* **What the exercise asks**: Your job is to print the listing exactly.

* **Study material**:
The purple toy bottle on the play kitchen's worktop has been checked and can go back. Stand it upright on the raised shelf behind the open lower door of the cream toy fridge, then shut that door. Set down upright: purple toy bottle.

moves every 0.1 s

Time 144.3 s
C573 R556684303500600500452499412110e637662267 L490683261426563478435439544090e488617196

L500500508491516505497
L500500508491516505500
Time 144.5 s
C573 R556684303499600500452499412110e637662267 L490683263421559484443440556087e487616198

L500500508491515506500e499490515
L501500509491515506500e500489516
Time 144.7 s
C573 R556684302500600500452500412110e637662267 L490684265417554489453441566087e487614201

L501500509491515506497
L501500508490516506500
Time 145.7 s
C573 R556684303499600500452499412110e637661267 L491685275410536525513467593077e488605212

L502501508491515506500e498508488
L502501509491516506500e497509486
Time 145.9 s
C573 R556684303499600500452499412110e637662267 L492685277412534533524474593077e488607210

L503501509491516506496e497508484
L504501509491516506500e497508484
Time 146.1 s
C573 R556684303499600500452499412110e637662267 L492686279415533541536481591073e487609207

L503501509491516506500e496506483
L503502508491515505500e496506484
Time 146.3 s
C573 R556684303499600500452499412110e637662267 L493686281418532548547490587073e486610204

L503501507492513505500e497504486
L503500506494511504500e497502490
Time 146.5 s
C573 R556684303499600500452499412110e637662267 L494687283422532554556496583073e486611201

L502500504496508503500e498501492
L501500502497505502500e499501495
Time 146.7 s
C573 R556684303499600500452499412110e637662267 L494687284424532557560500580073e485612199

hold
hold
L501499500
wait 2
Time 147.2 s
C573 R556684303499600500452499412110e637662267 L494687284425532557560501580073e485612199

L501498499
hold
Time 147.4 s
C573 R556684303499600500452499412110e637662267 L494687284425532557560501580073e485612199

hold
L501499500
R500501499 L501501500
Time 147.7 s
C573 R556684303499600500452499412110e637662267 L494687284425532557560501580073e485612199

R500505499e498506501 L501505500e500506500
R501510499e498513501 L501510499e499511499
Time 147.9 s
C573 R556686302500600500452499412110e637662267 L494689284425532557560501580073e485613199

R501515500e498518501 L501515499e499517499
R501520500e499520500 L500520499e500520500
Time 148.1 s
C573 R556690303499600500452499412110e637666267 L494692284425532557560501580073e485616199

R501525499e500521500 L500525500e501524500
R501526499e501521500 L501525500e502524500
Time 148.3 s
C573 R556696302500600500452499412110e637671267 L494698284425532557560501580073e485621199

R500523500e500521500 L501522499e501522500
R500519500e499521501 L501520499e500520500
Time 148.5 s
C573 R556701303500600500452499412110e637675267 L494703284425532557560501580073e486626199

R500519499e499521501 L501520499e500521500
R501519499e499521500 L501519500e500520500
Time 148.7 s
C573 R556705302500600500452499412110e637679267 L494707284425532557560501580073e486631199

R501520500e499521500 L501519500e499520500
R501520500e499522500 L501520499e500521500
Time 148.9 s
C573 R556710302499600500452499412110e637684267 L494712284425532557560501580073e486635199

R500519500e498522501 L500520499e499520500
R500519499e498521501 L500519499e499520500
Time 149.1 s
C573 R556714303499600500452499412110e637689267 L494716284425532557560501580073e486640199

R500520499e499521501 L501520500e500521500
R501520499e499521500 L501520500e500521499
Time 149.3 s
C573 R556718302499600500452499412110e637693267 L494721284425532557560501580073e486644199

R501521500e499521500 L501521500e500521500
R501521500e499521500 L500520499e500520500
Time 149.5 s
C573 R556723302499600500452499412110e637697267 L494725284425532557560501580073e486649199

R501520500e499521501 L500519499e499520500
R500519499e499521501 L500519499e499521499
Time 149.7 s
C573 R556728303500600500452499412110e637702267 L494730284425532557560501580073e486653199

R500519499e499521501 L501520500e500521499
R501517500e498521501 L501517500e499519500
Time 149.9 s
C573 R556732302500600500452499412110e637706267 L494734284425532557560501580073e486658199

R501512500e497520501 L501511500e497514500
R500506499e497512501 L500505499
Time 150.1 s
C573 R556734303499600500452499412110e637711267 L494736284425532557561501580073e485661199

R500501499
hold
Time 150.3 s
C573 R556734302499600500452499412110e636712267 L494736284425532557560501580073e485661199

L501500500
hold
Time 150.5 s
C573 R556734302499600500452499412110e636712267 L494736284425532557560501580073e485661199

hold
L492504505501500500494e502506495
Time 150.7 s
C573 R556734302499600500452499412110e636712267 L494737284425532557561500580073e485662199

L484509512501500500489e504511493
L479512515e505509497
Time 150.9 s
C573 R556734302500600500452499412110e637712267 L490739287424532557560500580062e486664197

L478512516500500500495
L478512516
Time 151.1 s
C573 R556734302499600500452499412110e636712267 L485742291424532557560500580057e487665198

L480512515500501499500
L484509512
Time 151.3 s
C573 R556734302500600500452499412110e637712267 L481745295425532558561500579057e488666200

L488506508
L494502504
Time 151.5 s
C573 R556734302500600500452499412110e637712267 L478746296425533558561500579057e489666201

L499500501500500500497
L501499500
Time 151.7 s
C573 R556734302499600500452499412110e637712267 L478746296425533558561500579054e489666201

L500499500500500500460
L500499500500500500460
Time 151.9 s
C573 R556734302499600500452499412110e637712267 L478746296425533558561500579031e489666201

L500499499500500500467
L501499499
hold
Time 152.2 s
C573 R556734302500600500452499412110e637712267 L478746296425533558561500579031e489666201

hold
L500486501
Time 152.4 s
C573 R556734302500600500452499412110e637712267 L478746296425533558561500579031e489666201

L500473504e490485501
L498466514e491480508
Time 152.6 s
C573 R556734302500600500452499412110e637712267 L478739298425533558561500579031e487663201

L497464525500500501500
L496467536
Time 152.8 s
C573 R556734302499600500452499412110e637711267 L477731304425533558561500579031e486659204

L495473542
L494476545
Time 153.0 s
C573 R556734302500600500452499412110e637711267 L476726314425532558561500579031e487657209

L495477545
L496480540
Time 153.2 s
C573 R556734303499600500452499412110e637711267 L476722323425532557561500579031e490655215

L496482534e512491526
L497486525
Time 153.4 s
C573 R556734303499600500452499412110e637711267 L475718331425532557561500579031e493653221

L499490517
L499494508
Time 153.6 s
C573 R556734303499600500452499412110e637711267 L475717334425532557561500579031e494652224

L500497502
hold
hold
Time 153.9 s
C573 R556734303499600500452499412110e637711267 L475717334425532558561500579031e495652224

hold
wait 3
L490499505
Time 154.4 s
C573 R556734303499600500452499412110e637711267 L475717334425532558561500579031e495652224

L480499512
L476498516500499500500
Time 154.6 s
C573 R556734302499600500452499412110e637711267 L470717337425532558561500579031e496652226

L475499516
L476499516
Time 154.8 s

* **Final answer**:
The purple toy bottle on the play kitchen's worktop has been checked and can go back. Stand it upright on the raised shelf behind the open lower door of the cream toy fridge, then shut that door. Set down upright: purple toy bottle.

moves every 0.1 s

Time 144.3 s
C573 R556684303500600500452499412110e637662267 L490683261426563478435439544090e488617196

L500500508491516505497
L500500508491516505500
Time 144.5 s
C573 R556684303499600500452499412110e637662267 L490683263421559484443440556087e487616198

L500500508491515506500e499490515
L501500509491515506500e500489516
Time 144.7 s
C573 R556684302500600500452500412110e637662267 L490684265417554489453441566087e487614201

L501500509491515506497
L501500508490516506500
Time 145.7 s
C573 R556684303499600500452499412110e637661267 L491685275410536525513467593077e488605212

L502501508491515506500e498508488
L502501509491516506500e497509486
Time 145.9 s
C573 R556684303499600500452499412110e637662267 L492685277412534533524474593077e488607210

L503501509491516506496e497508484
L504501509491516506500e497508484
Time 146.1 s
C573 R556684303499600500452499412110e637662267 L492686279415533541536481591073e487609207

L503501509491516506500e496506483
L503502508491515505500e496506484
Time 146.3 s
C573 R556684303499600500452499412110e637662267 L493686281418532548547490587073e486610204

L503501507492513505500e497504486
L503500506494511504500e497502490
Time 146.5 s
C573 R556684303499600500452499412110e637662267 L494687283422532554556496583073e486611201

L502500504496508503500e498501492
L501500502497505502500e499501495
Time 146.7 s
C573 R556684303499600500452499412110e637662267 L494687284424532557560500580073e485612199

hold
hold
L501499500
wait 2
Time 147.2 s
C573 R556684303499600500452499412110e637662267 L494687284425532557560501580073e485612199

L501498499
hold
Time 147.4 s
C573 R556684303499600500452499412110e637662267 L494687284425532557560501580073e485612199

hold
L501499500
R500501499 L501501500
Time 147.7 s
C573 R556684303499600500452499412110e637662267 L494687284425532557560501580073e485612199

R500505499e498506501 L501505500e500506500
R501510499e498513501 L501510499e499511499
Time 147.9 s
C573 R556686302500600500452499412110e637662267 L494689284425532557560501580073e485613199

R501515500e498518501 L501515499e499517499
R501520500e499520500 L500520499e500520500
Time 148.1 s
C573 R556690303499600500452499412110e637666267 L494692284425532557560501580073e485616199

R501525499e500521500 L500525500e501524500
R501526499e501521500 L501525500e502524500
Time 148.3 s
C573 R556696302500600500452499412110e637671267 L494698284425532557560501580073e485621199

R500523500e500521500 L501522499e501522500
R500519500e499521501 L501520499e500520500
Time 148.5 s
C573 R556701303500600500452499412110e637675267 L494703284425532557560501580073e486626199

R500519499e499521501 L501520499e500521500
R501519499e499521500 L501519500e500520500
Time 148.7 s
C573 R556705302500600500452499412110e637679267 L494707284425532557560501580073e486631199

R501520500e499521500 L501519500e499520500
R501520500e499522500 L501520499e500521500
Time 148.9 s
C573 R556710302499600500452499412110e637684267 L494712284425532557560501580073e486635199

R500519500e498522501 L500520499e499520500
R500519499e498521501 L500519499e499520500
Time 149.1 s
C573 R556714303499600500452499412110e637689267 L494716284425532557560501580073e486640199

R500520499e499521501 L501520500e500521500
R501520499e499521500 L501520500e500521499
Time 149.3 s
C573 R556718302499600500452499412110e637693267 L494721284425532557560501580073e486644199

R501521500e499521500 L501521500e500521500
R501521500e499521500 L500520499e500520500
Time 149.5 s
C573 R556723302499600500452499412110e637697267 L494725284425532557560501580073e486649199

R501520500e499521501 L500519499e499520500
R500519499e499521501 L500519499e499521499
Time 149.7 s
C573 R556728303500600500452499412110e637702267 L494730284425532557560501580073e486653199

R500519499e499521501 L501520500e500521499
R501517500e498521501 L501517500e499519500
Time 149.9 s
C573 R556732302500600500452499412110e637706267 L494734284425532557560501580073e486658199

R501512500e497520501 L501511500e497514500
R500506499e497512501 L500505499
Time 150.1 s
C573 R556734303499600500452499412110e637711267 L494736284425532557561501580073e485661199

R500501499
hold
Time 150.3 s
C573 R556734302499600500452499412110e636712267 L494736284425532557560501580073e485661199

L501500500
hold
Time 150.5 s
C573 R556734302499600500452499412110e636712267 L494736284425532557560501580073e485661199

hold
L492504505501500500494e502506495
Time 150.7 s
C573 R556734302499600500452499412110e636712267 L494737284425532557561500580073e485662199

L484509512501500500489e504511493
L479512515e505509497
Time 150.9 s
C573 R556734302500600500452499412110e637712267 L490739287424532557560500580062e486664197

L478512516500500500495
L478512516
Time 151.1 s
C573 R556734302499600500452499412110e636712267 L485742291424532557560500580057e487665198

L480512515500501499500
L484509512
Time 151.3 s
C573 R556734302500600500452499412110e637712267 L481745295425532558561500579057e488666200

L488506508
L494502504
Time 151.5 s
C573 R556734302500600500452499412110e637712267 L478746296425533558561500579057e489666201

L499500501500500500497
L501499500
Time 151.7 s
C573 R556734302499600500452499412110e637712267 L478746296425533558561500579054e489666201

L500499500500500500460
L500499500500500500460
Time 151.9 s
C573 R556734302499600500452499412110e637712267 L478746296425533558561500579031e489666201

L500499499500500500467
L501499499
hold
Time 152.2 s
C573 R556734302500600500452499412110e637712267 L478746296425533558561500579031e489666201

hold
L500486501
Time 152.4 s
C573 R556734302500600500452499412110e637712267 L478746296425533558561500579031e489666201

L500473504e490485501
L498466514e491480508
Time 152.6 s
C573 R556734302500600500452499412110e637712267 L478739298425533558561500579031e487663201

L497464525500500501500
L496467536
Time 152.8 s
C573 R556734302499600500452499412110e637711267 L477731304425533558561500579031e486659204

L495473542
L494476545
Time 153.0 s
C573 R556734302500600500452499412110e637711267 L476726314425532558561500579031e487657209

L495477545
L496480540
Time 153.2 s
C573 R556734303499600500452499412110e637711267 L476722323425532557561500579031e490655215

L496482534e512491526
L497486525
Time 153.4 s
C573 R556734303499600500452499412110e637711267 L475718331425532557561500579031e493653221

L499490517
L499494508
Time 153.6 s
C573 R556734303499600500452499412110e637711267 L475717334425532557561500579031e494652224

L500497502
hold
hold
Time 153.9 s
C573 R556734303499600500452499412110e637711267 L475717334425532558561500579031e495652224

hold
wait 3
L490499505
Time 154.4 s
C573 R556734303499600500452499412110e637711267 L475717334425532558561500579031e495652224

L480499512
L476498516500499500500
Time 154.6 s
C573 R556734302499600500452499412110e637711267 L470717337425532558561500579031e496652226

L475499516
L476499516
Time 154.8 s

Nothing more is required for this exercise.